Tout le monde convient que le Congo est le pays le plus riche au Monde, sur base de ses ressources naturelles. Cependant, dans le même temps, le Congo est l’un des Etats les plus pauvres de la planète. C’est en ces termes que se pose le problème du pillage et des contrats miniers. Les attributions des richesses non renouvelables ont été faites à des prix bradés, et presque gratuitement, et le plus souvent à des amis, alliés et autres complices. Les bénéficiaires spéculent leurs droits exorbitants et les revendent pour leur propre profit, parfois immédiat. Parmi les bénéficiaires que le pillage a rendus milliardaires figure un jeune israélien qui est sorti de nulle part et qui a littéralement grandi financièrement en pompant les diamants congolais et les ressources de la Miba.

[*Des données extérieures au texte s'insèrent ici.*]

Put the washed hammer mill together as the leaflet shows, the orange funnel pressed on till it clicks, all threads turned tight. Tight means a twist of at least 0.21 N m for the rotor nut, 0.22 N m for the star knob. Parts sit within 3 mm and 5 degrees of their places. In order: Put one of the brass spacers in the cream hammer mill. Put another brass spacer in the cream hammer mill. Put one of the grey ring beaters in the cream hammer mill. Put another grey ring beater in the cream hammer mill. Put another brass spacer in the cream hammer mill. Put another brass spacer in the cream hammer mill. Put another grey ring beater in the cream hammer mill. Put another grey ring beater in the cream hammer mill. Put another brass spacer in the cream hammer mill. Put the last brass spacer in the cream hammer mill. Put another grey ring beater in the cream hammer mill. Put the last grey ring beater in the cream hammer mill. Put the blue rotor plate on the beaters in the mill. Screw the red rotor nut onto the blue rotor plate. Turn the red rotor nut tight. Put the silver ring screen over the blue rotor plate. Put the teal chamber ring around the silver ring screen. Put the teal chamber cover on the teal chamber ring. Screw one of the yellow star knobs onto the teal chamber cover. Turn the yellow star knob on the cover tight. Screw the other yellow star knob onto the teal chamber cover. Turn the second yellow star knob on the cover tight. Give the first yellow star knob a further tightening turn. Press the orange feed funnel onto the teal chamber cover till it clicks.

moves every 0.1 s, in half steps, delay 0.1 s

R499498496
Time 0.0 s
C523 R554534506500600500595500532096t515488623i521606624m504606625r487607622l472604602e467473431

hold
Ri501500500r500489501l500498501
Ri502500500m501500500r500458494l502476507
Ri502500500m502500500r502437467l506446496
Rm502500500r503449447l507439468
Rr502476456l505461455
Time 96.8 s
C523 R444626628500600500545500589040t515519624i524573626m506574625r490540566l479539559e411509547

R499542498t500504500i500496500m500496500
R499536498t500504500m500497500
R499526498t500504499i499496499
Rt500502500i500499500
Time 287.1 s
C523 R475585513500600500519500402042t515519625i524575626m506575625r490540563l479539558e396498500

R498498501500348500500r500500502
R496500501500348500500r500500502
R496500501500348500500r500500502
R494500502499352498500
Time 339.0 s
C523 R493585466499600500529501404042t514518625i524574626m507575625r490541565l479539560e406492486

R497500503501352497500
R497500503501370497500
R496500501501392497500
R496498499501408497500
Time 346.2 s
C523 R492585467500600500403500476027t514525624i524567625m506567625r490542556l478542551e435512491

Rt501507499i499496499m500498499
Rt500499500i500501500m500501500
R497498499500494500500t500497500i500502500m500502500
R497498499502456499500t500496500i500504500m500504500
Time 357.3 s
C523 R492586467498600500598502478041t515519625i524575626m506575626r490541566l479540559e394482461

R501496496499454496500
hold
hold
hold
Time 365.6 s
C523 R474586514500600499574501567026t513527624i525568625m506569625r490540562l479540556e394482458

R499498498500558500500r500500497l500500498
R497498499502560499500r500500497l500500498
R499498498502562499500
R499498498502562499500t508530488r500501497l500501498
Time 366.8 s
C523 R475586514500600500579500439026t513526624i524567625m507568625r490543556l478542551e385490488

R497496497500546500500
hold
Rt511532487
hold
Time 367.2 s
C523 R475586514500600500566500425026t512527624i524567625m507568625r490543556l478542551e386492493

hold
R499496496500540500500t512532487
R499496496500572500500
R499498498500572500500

A leurs heures de gloire, le cuivre et le cobalt du Katanga procuraient près de 60% des devises. Ces dernières années, c’est le diamant du Kasaï qui a remplacé le Katanga dans la contribution budgétaire. C’est également au Kasaï que les nouvelles pratiques de pillage se sont manifestées de manière criante. Le fameux pillage est une véritable idéologie de mal gouvernance qui consiste à brader les richesses publiques et à les détourner à long terme au profit d’élites nationales et d’alliés étrangers. Au Kasaï, L-D Kabila avait dépossédé la Miba de 45% de ses réserves en diamant pour les remettre avec la complicité de Charles Okoto, à la Sengamines, une association à 50% pour l’armée zimbabwéenne (Osleg) et à 50% pour la poche personnelle du chef de l’Etat et sa famille représenté par l’entreprise individuelle COMIEX. Le sort actuel et embrouillé des mines kimberlitiques de Senga Senga ne peut en faire oublier la motivation première avait de mettre en solde et de voler l’Etat.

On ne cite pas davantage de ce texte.